Ne bileyim işte, kendinizi gergin hissettiğinizde
bir dostunuzu arayıp ona derdinizi anlatmak yerine 'seni seviyorum' deyin,
Kendinizi çaresiz ya da mutsuz hissettiğinizde çıkın dışarı,
Güneşle selamlaşın, parktaki bir kediye gülümseyin,
Bir aç doyurun hiç yargılayıp sorgulamadan mesela,
Gülümseyin ona, kendi çocuğunuza, ailenizden birine
ya da tanıdığınız birine verirkenki huzurla ve rahatlıkla verin,
Dönün sırtınızı ve mahcubiyetine şahit olmaktan imtina edin o güzel ruhun,
Yürüyün ve selamlaşın daha önce görmediğiniz tüm kaldırım taşlarıyla,
Ağaçlara sarılın, çiçekleri sevin, köpeklere içten bir merhaba gönderin,
Oturun bir banka iki üç satır roman okuyun, şiir okuyun,
Öz çekimler yapmak için insanlar aramak ve sahte hallere bürünmektense
Gidin o gün bir ayakkabı boyacısı çocukla,
Bir simitçi amcayla ya da çiçekçi teyzeyle öz çekim yapın,
Gülün tüm içtenliğinizle...
Ne diyeyim ki ben daha fazla,
Affedin kendinizi o tüm aptallıklarınız,
Saflıklarınız, saçmalıklarınız ve hatalarınız için.
Affederken kendinizi
araya sıkıştırıverin en kızdıklarınızı
ya da sevmediklerinizi de
kaynayıversinler onlar da, bayram sevinci gitsin yüreklerine
sebebini anlamadıkları halde...
Gidin kendinize vakit ayırın yani,
Dikkatinizi içinize çevirin,
Bakın ne haldesiniz,
görün neye benzediğinizi...
Beğenmediyseniz o halinizi,
çıkın dışarı
çare olun birilerinin derdine
ve sonra yine dönün kendinize,
Bakın ne kadar temizlenmiş olacak bağrınız,
derman olduğunuzda menfaatiniz olmayan birilerine...
Sevilmek için değil,
öylesinin doğru olduğu için sevin...
Affedilmek için değil,
öylesinin daha büyük bir hafiflik olduğu için affedin...

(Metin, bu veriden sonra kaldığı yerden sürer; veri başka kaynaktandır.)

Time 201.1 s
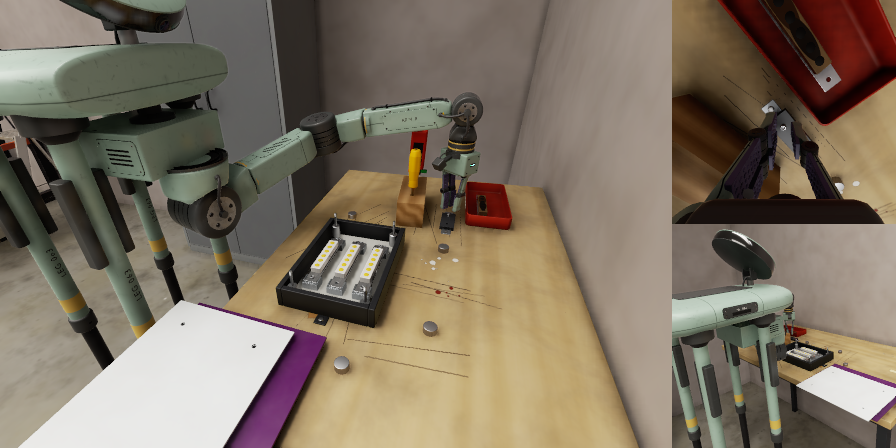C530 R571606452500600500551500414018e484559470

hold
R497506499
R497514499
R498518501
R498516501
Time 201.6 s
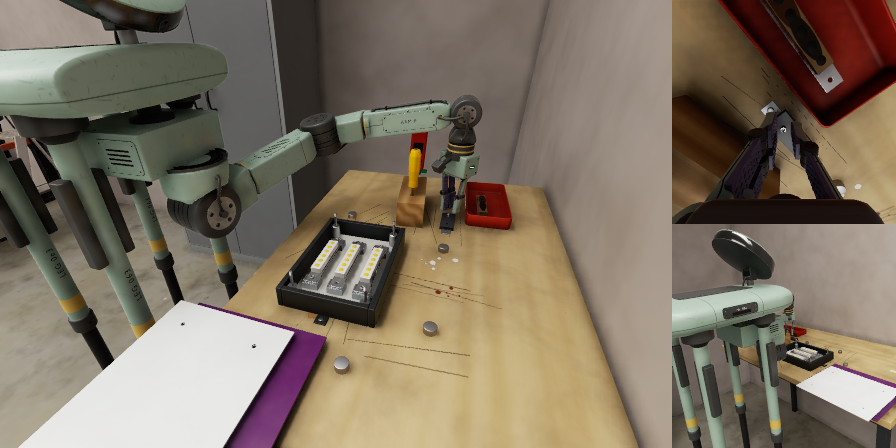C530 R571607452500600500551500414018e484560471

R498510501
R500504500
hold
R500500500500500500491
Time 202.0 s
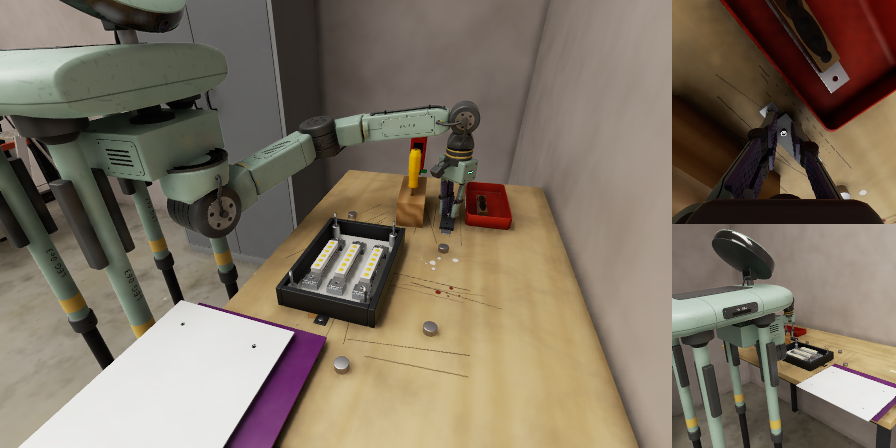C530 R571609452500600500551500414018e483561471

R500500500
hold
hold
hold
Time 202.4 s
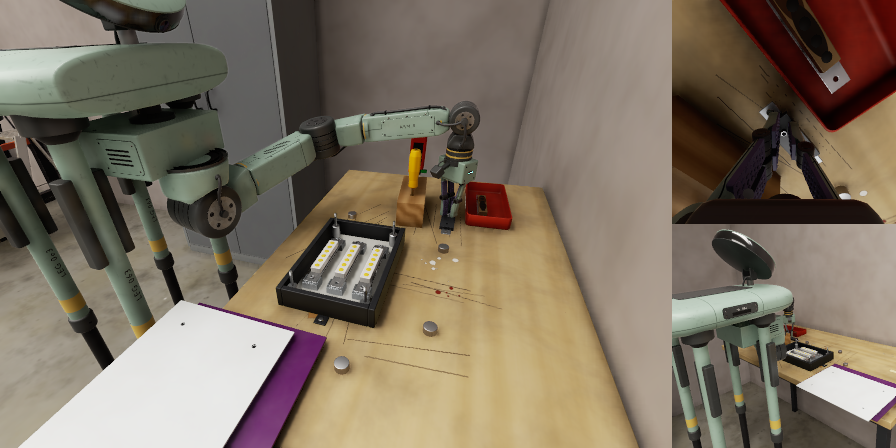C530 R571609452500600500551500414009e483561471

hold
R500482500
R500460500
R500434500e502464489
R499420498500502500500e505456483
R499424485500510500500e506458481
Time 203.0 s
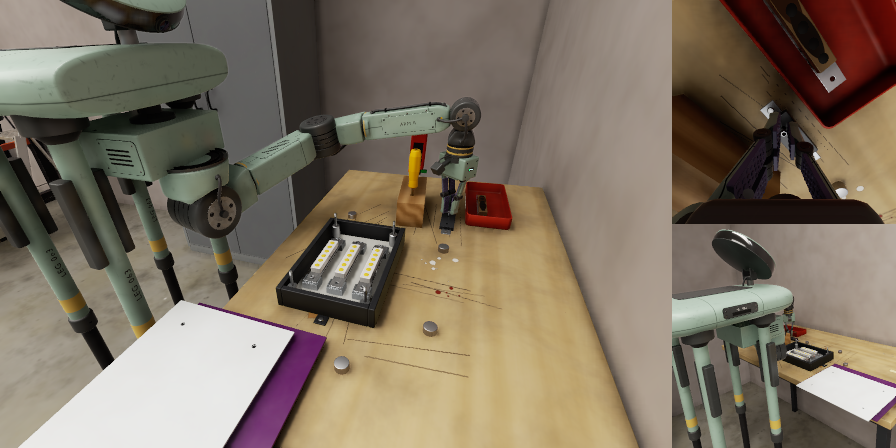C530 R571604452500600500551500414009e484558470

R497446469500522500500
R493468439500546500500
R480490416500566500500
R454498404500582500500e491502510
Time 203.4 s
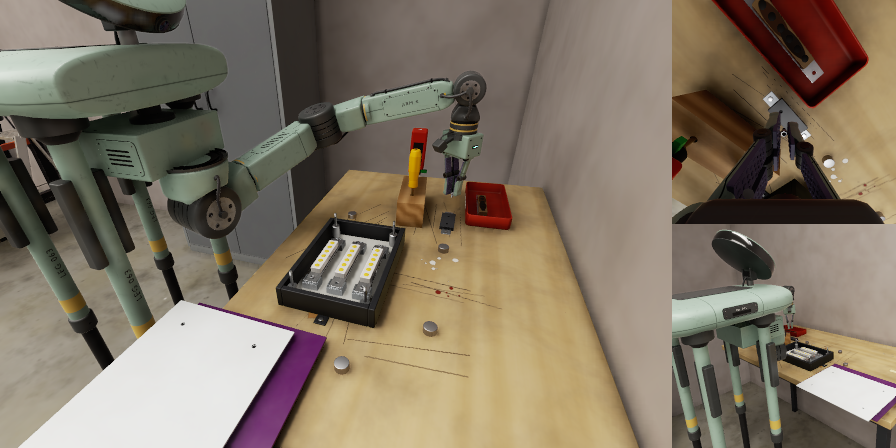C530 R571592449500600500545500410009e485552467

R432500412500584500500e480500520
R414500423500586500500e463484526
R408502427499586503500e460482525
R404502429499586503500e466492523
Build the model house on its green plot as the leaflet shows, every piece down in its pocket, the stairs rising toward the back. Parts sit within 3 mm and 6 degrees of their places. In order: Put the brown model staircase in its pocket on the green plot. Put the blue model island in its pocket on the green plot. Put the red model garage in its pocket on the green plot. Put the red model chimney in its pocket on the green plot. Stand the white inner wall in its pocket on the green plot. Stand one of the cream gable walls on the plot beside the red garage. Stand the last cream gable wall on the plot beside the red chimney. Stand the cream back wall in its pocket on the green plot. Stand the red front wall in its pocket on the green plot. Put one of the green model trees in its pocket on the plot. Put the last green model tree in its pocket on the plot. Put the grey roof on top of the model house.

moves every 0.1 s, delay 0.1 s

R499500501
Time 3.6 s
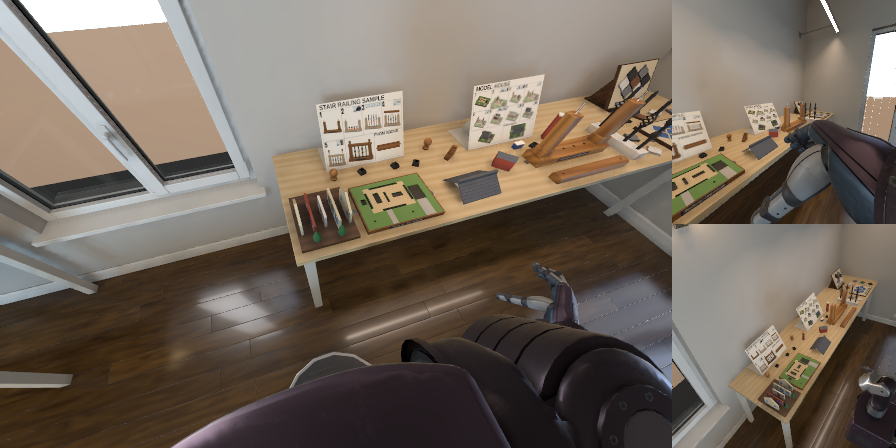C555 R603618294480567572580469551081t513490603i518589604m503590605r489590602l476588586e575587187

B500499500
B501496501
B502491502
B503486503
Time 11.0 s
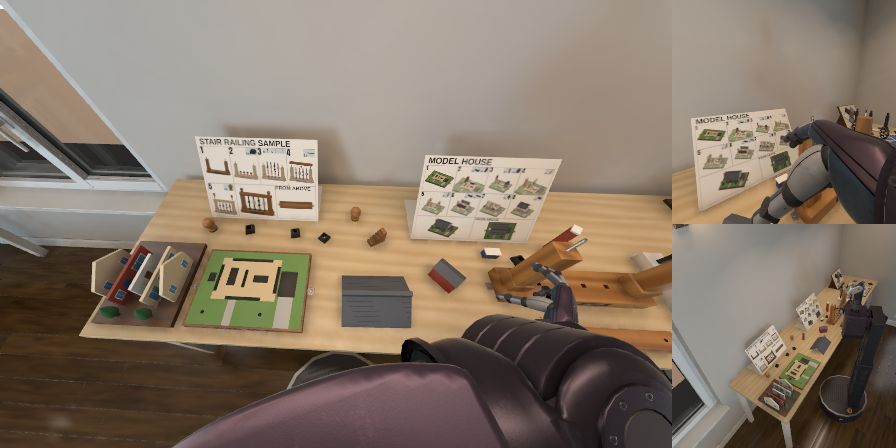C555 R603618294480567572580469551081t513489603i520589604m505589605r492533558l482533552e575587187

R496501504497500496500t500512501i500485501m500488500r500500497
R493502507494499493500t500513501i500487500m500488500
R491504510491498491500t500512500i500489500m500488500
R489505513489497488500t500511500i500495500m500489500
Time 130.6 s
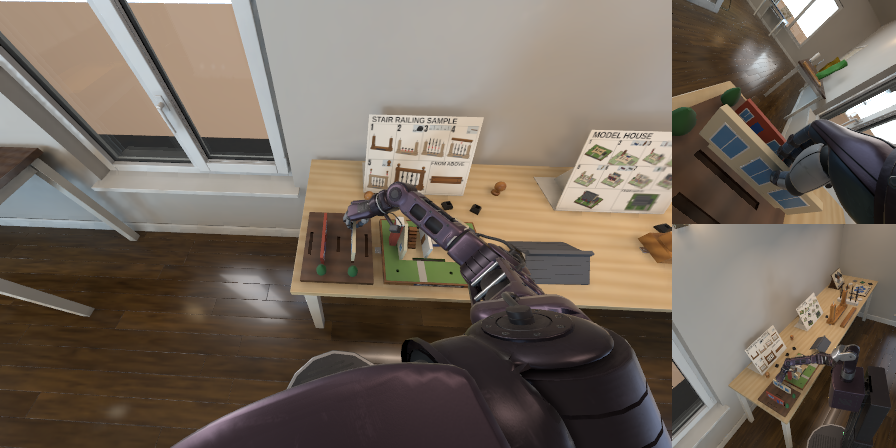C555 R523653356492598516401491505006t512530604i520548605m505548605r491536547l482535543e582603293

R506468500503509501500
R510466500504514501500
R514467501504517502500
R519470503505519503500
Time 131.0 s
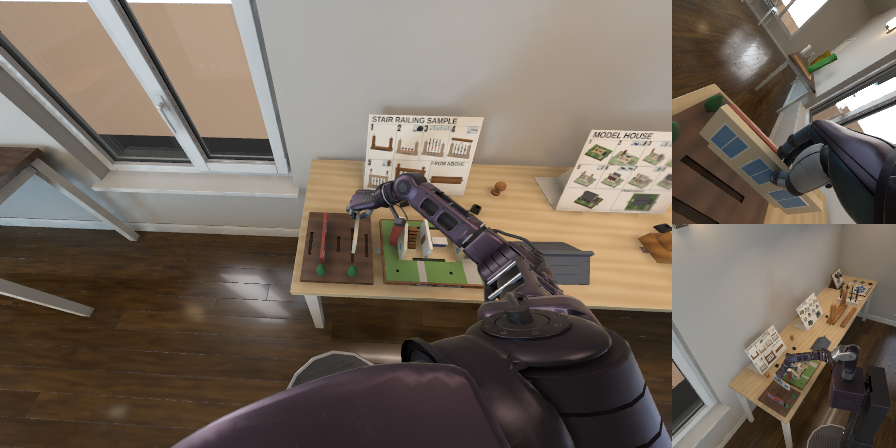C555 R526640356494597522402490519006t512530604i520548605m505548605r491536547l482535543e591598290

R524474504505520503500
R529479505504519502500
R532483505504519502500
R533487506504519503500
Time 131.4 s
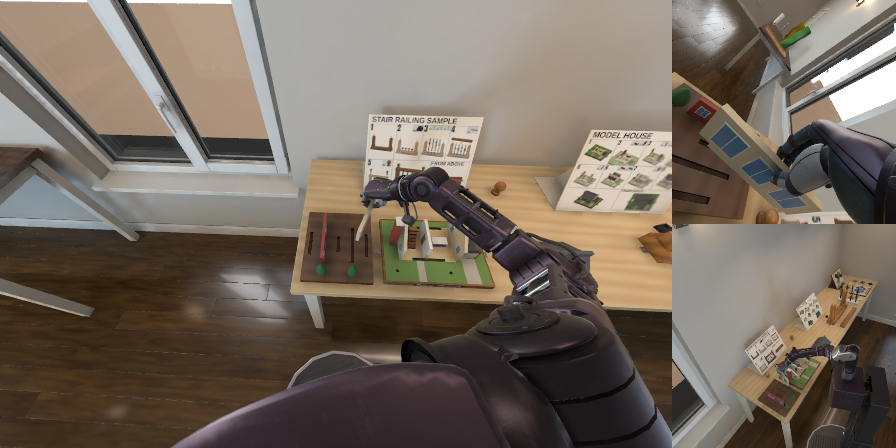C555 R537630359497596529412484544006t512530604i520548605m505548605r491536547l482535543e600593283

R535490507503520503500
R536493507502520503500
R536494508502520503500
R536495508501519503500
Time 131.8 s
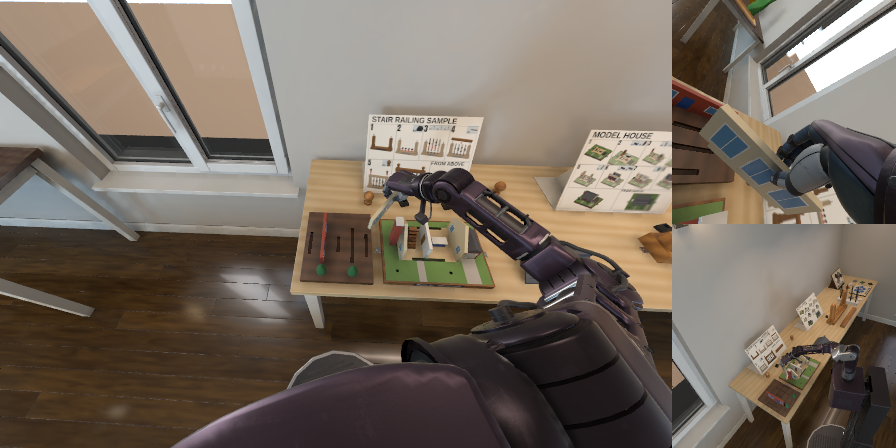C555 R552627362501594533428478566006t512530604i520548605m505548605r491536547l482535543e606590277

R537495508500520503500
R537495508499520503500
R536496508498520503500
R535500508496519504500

Karşılığı gelecek diye değil,
olması gerekenin o olduğu için
adaletli olun...
Siz neyseniz, neye dönerseniz hayat da odur ve ona evrilir...
Bunu hatırlayın
ve nasıl bir hayat istiyorsanız
ona layık insanlar olun...
Bir de eski insanlar olarak kalıp yeni bir yıla girmenin de bir havası, bir anlamı olmadığını artık anlayalım, değil mi?